Value-driven Hindsight Modelling
The Value Equivalence Principle for Model-Based Reinforcement Learning
Forethought and Hindsight in Credit Assignment
Self-Paced Deep Reinforcement Learning
Emergent Complexity and Zero-shot Transfer via Unsupervised Environment Design
Discovering Reinforcement Learning Algorithms
Novelty Search in Representational Space for Sample Efficient Exploration

Value-driven Hindsight Modelling

Learning a value function is perhaps one of the most important subproblems to be solved inside many reinforcement learning algorithms. Despite being well-studied, it remains quite hard in many contexts, for a number of reasons. One of these reasons, according to the study of Value-driven Hindsight Modelling (ViMO; Guez et al., 2020), is the fact that the signal usually employed for learning a value function approximation is not that good.
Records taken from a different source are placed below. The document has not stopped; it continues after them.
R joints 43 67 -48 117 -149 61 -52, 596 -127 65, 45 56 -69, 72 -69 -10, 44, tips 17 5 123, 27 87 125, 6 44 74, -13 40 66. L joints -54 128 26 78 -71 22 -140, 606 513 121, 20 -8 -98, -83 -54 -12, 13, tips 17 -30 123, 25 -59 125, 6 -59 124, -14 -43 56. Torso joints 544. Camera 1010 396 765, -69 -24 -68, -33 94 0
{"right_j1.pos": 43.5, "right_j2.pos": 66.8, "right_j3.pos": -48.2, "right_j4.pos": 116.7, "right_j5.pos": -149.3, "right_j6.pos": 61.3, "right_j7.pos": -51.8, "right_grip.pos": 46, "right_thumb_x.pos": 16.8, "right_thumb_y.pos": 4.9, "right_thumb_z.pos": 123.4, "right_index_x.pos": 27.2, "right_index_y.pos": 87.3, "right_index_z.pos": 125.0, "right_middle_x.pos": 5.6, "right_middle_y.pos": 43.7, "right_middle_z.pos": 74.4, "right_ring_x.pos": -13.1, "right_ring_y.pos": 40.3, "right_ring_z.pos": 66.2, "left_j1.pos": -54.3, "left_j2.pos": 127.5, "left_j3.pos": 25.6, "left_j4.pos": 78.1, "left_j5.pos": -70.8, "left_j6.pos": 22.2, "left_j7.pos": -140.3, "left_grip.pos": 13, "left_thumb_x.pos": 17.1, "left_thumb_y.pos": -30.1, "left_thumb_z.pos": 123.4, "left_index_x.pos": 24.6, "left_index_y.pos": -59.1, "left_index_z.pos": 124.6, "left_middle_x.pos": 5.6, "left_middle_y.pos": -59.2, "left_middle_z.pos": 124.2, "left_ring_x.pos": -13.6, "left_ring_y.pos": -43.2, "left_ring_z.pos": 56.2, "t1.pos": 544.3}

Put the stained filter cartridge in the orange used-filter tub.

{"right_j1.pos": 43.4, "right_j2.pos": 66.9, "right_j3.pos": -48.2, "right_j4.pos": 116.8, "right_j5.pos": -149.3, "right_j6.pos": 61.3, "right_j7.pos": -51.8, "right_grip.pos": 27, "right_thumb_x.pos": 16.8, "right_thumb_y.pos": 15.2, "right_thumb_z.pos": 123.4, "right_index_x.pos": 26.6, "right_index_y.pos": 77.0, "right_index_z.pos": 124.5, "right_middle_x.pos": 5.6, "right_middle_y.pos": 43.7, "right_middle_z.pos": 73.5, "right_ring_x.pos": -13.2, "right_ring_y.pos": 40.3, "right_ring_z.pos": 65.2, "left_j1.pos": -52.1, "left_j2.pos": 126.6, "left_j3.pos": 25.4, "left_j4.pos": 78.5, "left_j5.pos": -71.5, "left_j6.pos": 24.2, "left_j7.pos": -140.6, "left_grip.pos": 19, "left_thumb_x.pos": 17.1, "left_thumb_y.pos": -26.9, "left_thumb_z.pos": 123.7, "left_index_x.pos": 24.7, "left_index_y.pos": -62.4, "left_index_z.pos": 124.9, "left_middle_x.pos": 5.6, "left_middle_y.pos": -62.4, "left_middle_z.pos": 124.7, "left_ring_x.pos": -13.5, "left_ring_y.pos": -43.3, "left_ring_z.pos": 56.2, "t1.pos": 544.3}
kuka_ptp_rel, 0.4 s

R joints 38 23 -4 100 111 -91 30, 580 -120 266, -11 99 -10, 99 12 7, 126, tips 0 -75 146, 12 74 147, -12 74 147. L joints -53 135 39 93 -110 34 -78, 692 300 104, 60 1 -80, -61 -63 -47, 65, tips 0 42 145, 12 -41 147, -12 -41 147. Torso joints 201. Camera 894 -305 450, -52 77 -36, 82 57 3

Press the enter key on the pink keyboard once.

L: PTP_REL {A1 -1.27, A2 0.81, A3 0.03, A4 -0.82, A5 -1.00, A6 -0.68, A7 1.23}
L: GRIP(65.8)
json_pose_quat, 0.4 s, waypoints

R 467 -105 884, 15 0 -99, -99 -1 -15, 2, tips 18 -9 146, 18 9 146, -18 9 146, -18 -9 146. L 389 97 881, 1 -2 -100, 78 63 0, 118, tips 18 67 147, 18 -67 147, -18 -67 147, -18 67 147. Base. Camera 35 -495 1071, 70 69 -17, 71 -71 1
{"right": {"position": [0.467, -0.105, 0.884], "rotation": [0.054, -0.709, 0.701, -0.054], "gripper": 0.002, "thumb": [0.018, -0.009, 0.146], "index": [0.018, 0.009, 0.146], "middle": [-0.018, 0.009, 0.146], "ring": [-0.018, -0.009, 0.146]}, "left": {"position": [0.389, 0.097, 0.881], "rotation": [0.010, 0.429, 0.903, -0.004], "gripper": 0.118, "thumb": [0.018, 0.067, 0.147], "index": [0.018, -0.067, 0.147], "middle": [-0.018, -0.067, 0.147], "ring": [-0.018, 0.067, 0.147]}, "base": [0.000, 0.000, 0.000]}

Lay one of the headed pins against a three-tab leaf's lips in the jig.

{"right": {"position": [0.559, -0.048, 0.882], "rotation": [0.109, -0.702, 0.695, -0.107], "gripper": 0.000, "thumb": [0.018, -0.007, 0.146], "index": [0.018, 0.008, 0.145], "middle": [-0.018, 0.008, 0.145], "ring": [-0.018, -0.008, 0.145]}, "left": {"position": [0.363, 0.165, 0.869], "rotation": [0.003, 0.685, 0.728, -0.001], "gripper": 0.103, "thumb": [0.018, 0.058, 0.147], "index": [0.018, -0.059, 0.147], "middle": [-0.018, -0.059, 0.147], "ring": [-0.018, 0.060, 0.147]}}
Think of it: the world, with its evolution from a state to another, can be extremely complex and rich in information. But then, we learn the value function by just regressing against a scalar target that only depends on the reward function. In some sense, applying the reward function to a state strips away potentially useful information for value function learning. Is there a way to get that information back?
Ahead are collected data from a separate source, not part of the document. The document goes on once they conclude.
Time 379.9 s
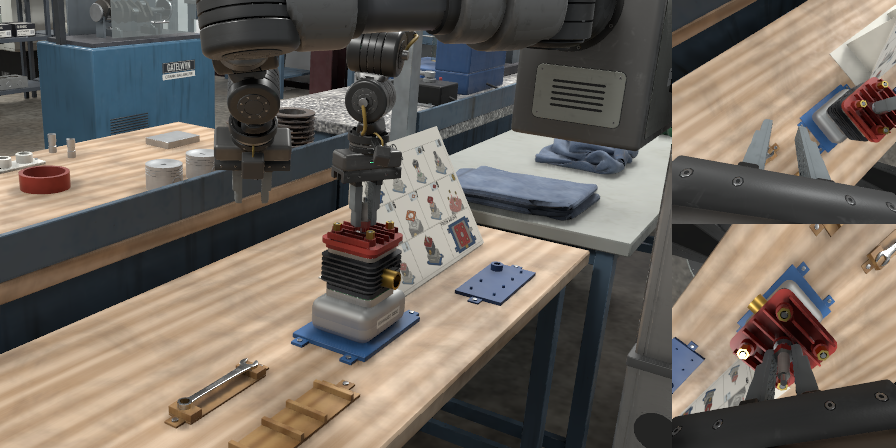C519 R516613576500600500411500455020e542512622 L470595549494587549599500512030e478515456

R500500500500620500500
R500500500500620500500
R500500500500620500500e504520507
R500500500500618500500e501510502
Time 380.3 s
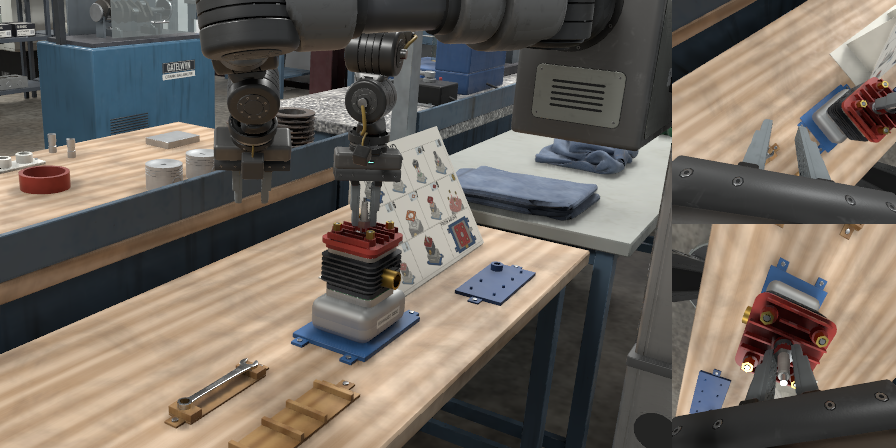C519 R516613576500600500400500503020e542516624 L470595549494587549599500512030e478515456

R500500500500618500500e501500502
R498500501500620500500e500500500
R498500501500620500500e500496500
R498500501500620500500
ViMO uses general value functions to augment the value with the information provided by the states subsequent to the one we want to evaluate. It defines two special value function approximators:

$$ \begin{aligned} \underbrace{v^+(s_t, s_{t+1}, \dots, s_{t+k}; \theta)}_{\mathrm{Hindsight\,Value}} &= \psi_{\theta_1}(s_t, \phi_{\theta_2}(s_{t+1}, \dots, s_{t+k})) \\ \underbrace{v^m(s_t; \eta)}_{\mathrm{Model-based\,Value}} &= \psi_{\eta_1}(s_t, \phi_{\eta_2}(s_t)) \end{aligned}$$

Using the hindsight value, a representation $ \phi_{\theta_2} $ of the future states allows to use additional information from the world during learning. Clearly, this kind of approximation cannot be used online, since the future is not available at a given time. A solution is to be model-based, and to learn a representation $ \phi_{\eta_2} $, which only depends on the current state, as a proxy for the one of an entire trajectory of states. It is an uncommon way to be model-based, that usually implies the use of an estimated model of the dynamics for generating imaginary states, but the term is still appropriate.

The three components, the hindsight value, the model-based value and the model $ \phi $ itself are learned in HiMO with three distinct losses and clever gradient stoppings during training. A recurrent neural network can be used to deal with partial observability.
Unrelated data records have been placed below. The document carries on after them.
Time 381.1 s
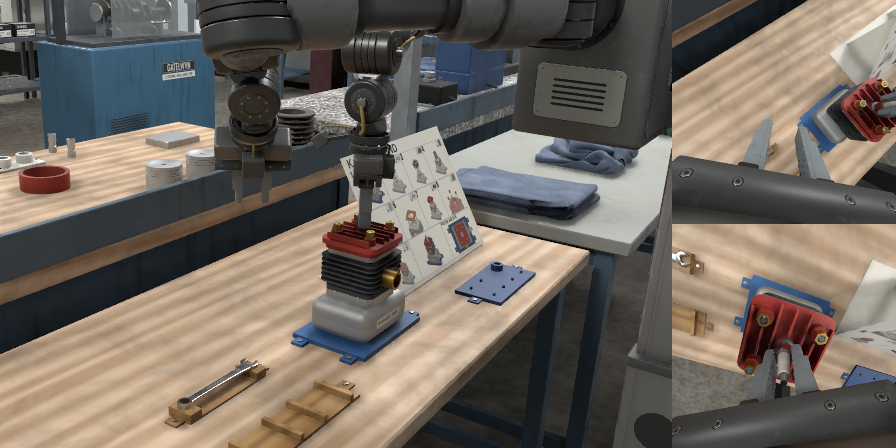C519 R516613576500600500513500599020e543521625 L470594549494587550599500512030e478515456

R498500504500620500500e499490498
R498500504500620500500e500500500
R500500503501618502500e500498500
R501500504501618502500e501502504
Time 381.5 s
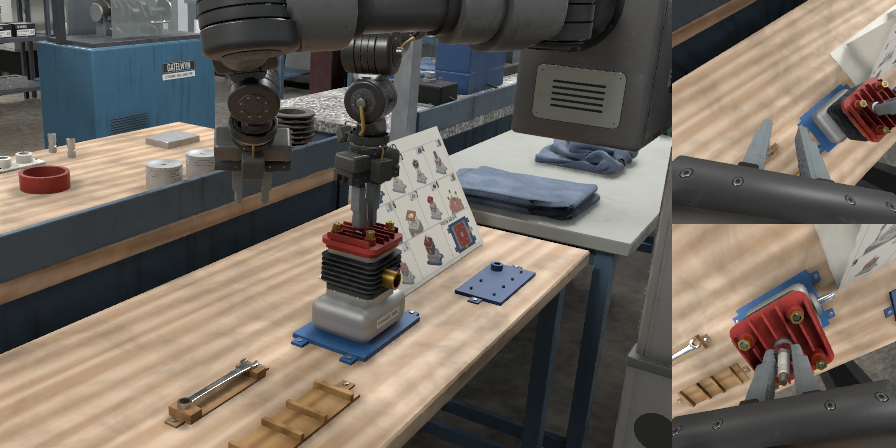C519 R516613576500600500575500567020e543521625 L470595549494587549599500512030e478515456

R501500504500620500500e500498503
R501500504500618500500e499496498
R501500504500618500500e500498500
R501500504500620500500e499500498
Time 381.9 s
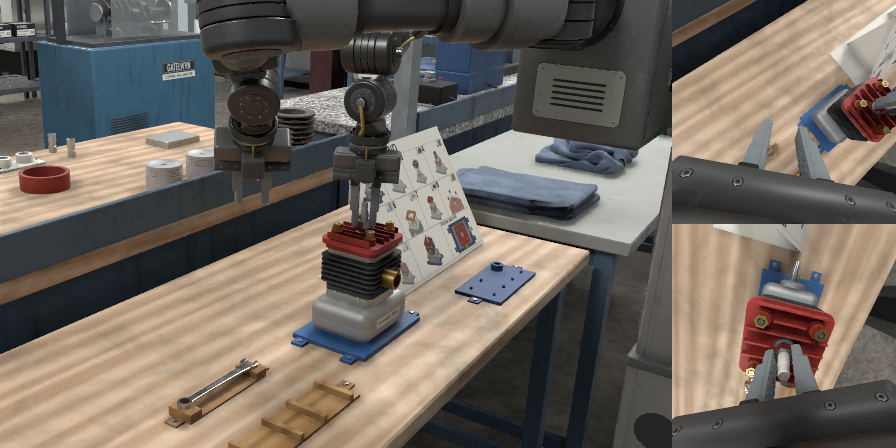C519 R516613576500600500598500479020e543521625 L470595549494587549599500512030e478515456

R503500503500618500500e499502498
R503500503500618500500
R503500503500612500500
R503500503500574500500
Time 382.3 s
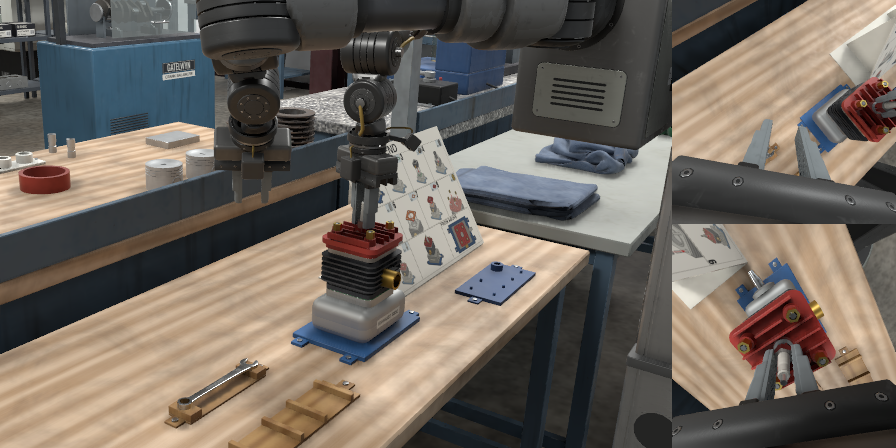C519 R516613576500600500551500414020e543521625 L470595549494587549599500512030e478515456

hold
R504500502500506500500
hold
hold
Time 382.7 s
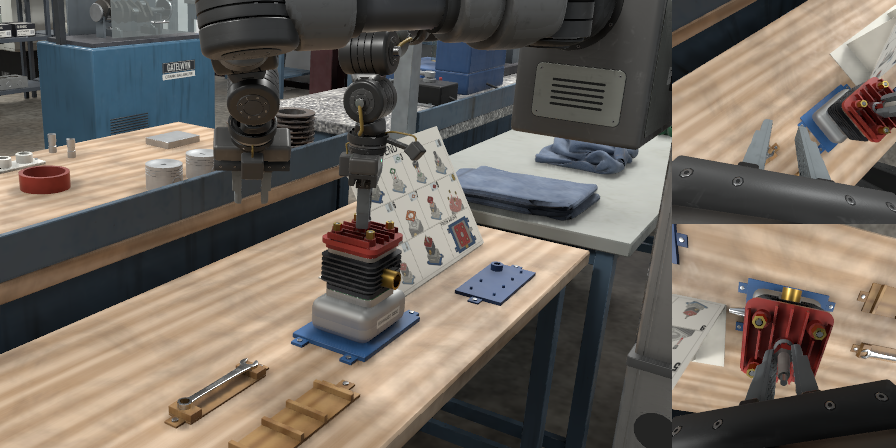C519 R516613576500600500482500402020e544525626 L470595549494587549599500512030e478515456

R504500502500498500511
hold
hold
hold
The Value Equivalence Principle for Model-Based Reinforcement Learning

Model-based reinforcement learning methods are recently getting momentum, mainly for their promise of sample efficiency. For years, the standard approach in model learning has been completely agnostic of the downstream task. Recently, the desire to have decision-aware (or control-oriented) models of the dynamics is rising, anticipated by the development of new architectures (e.g., the Predictron; Silver et al., 2016) but mostly initiated by explicit work on value-aware model learning (VAML; Farahamand et al., 2018): the model learned by maximum likelihood estimation is not always the best one, depending on the overall algorithm that is being employed.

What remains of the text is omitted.